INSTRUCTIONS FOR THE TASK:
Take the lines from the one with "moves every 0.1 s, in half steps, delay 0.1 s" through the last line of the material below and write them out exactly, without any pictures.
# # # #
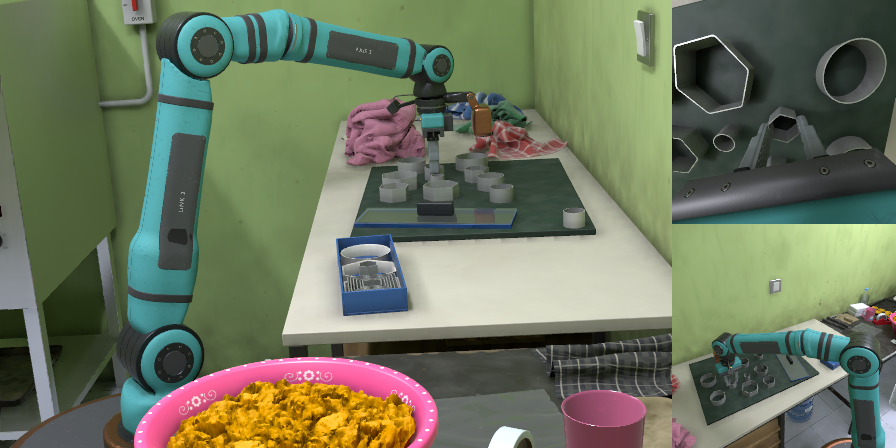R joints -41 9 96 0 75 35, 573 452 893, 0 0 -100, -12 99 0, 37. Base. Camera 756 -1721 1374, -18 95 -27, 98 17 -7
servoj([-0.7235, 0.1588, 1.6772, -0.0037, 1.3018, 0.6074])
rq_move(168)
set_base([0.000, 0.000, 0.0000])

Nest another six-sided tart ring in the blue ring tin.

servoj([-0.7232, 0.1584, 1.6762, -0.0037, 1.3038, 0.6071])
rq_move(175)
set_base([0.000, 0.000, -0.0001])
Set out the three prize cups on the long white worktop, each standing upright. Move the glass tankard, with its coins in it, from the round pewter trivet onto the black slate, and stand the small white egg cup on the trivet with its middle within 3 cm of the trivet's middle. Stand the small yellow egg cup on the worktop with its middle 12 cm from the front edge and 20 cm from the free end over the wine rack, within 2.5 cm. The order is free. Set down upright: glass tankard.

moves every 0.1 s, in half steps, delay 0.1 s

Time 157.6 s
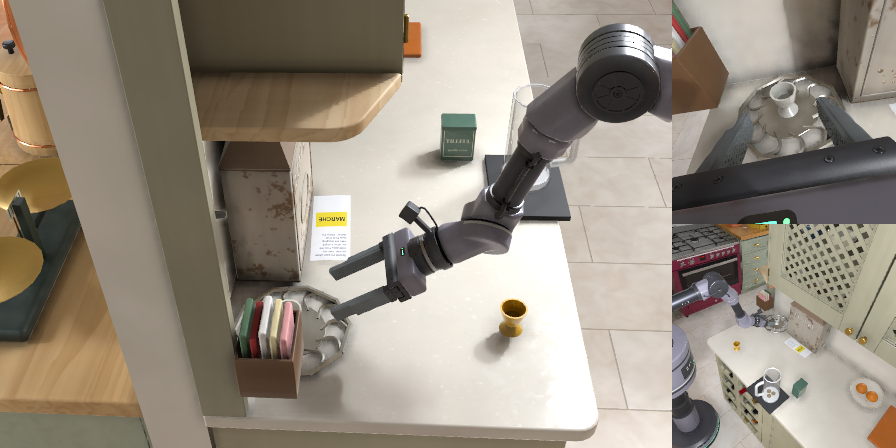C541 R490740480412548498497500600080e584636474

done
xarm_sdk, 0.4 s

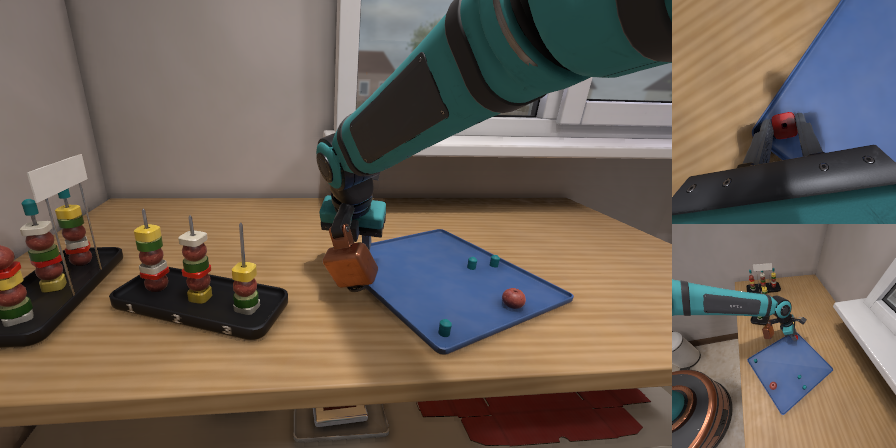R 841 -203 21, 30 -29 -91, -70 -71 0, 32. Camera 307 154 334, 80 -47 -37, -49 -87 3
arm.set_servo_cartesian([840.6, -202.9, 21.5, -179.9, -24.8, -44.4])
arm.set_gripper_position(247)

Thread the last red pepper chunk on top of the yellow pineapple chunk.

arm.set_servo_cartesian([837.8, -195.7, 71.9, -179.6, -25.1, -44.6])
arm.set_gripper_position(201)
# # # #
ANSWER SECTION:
moves every 0.1 s, in half steps, delay 0.1 s

Time 157.6 s
C541 R490740480412548498497500600080e584636474

done
xarm_sdk, 0.4 s

R 841 -203 21, 30 -29 -91, -70 -71 0, 32. Camera 307 154 334, 80 -47 -37, -49 -87 3
arm.set_servo_cartesian([840.6, -202.9, 21.5, -179.9, -24.8, -44.4])
arm.set_gripper_position(247)

Thread the last red pepper chunk on top of the yellow pineapple chunk.

arm.set_servo_cartesian([837.8, -195.7, 71.9, -179.6, -25.1, -44.6])
arm.set_gripper_position(201)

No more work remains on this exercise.